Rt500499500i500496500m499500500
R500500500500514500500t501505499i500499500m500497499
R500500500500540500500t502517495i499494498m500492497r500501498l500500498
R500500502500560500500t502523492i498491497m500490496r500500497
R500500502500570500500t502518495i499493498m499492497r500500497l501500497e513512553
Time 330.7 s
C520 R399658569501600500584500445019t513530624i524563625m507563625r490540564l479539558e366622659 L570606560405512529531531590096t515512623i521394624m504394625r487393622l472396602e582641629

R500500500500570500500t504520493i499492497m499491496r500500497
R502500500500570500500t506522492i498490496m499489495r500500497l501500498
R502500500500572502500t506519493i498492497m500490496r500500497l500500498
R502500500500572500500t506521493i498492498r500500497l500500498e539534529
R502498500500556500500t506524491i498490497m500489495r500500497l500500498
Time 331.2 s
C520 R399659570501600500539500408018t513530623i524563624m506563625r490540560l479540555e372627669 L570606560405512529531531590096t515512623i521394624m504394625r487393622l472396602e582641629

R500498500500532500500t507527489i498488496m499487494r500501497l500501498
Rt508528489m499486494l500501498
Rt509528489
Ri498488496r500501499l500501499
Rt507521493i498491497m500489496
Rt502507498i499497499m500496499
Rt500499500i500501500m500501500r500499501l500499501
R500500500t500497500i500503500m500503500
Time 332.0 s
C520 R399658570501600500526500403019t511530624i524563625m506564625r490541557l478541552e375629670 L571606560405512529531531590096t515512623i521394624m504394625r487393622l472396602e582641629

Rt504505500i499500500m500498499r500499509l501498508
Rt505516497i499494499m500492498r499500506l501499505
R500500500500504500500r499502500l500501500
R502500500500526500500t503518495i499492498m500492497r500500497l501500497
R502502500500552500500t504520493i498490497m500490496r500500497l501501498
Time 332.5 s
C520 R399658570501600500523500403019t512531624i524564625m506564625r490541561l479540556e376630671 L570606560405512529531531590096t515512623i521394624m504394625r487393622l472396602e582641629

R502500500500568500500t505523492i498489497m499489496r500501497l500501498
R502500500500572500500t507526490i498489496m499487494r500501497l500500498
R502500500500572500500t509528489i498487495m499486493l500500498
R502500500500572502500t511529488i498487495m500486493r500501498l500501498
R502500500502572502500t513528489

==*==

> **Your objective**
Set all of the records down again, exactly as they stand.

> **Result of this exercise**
Rt500499500i500496500m499500500
R500500500500514500500t501505499i500499500m500497499
R500500500500540500500t502517495i499494498m500492497r500501498l500500498
R500500502500560500500t502523492i498491497m500490496r500500497
R500500502500570500500t502518495i499493498m499492497r500500497l501500497e513512553
Time 330.7 s
C520 R399658569501600500584500445019t513530624i524563625m507563625r490540564l479539558e366622659 L570606560405512529531531590096t515512623i521394624m504394625r487393622l472396602e582641629

R500500500500570500500t504520493i499492497m499491496r500500497
R502500500500570500500t506522492i498490496m499489495r500500497l501500498
R502500500500572502500t506519493i498492497m500490496r500500497l500500498
R502500500500572500500t506521493i498492498r500500497l500500498e539534529
R502498500500556500500t506524491i498490497m500489495r500500497l500500498
Time 331.2 s
C520 R399659570501600500539500408018t513530623i524563624m506563625r490540560l479540555e372627669 L570606560405512529531531590096t515512623i521394624m504394625r487393622l472396602e582641629

R500498500500532500500t507527489i498488496m499487494r500501497l500501498
Rt508528489m499486494l500501498
Rt509528489
Ri498488496r500501499l500501499
Rt507521493i498491497m500489496
Rt502507498i499497499m500496499
Rt500499500i500501500m500501500r500499501l500499501
R500500500t500497500i500503500m500503500
Time 332.0 s
C520 R399658570501600500526500403019t511530624i524563625m506564625r490541557l478541552e375629670 L571606560405512529531531590096t515512623i521394624m504394625r487393622l472396602e582641629

Rt504505500i499500500m500498499r500499509l501498508
Rt505516497i499494499m500492498r499500506l501499505
R500500500500504500500r499502500l500501500
R502500500500526500500t503518495i499492498m500492497r500500497l501500497
R502502500500552500500t504520493i498490497m500490496r500500497l501501498
Time 332.5 s
C520 R399658570501600500523500403019t512531624i524564625m506564625r490541561l479540556e376630671 L570606560405512529531531590096t515512623i521394624m504394625r487393622l472396602e582641629

R502500500500568500500t505523492i498489497m499489496r500501497l500501498
R502500500500572500500t507526490i498489496m499487494r500501497l500500498
R502500500500572500500t509528489i498487495m499486493l500500498
R502500500500572502500t511529488i498487495m500486493r500501498l500501498
R502500500502572502500t513528489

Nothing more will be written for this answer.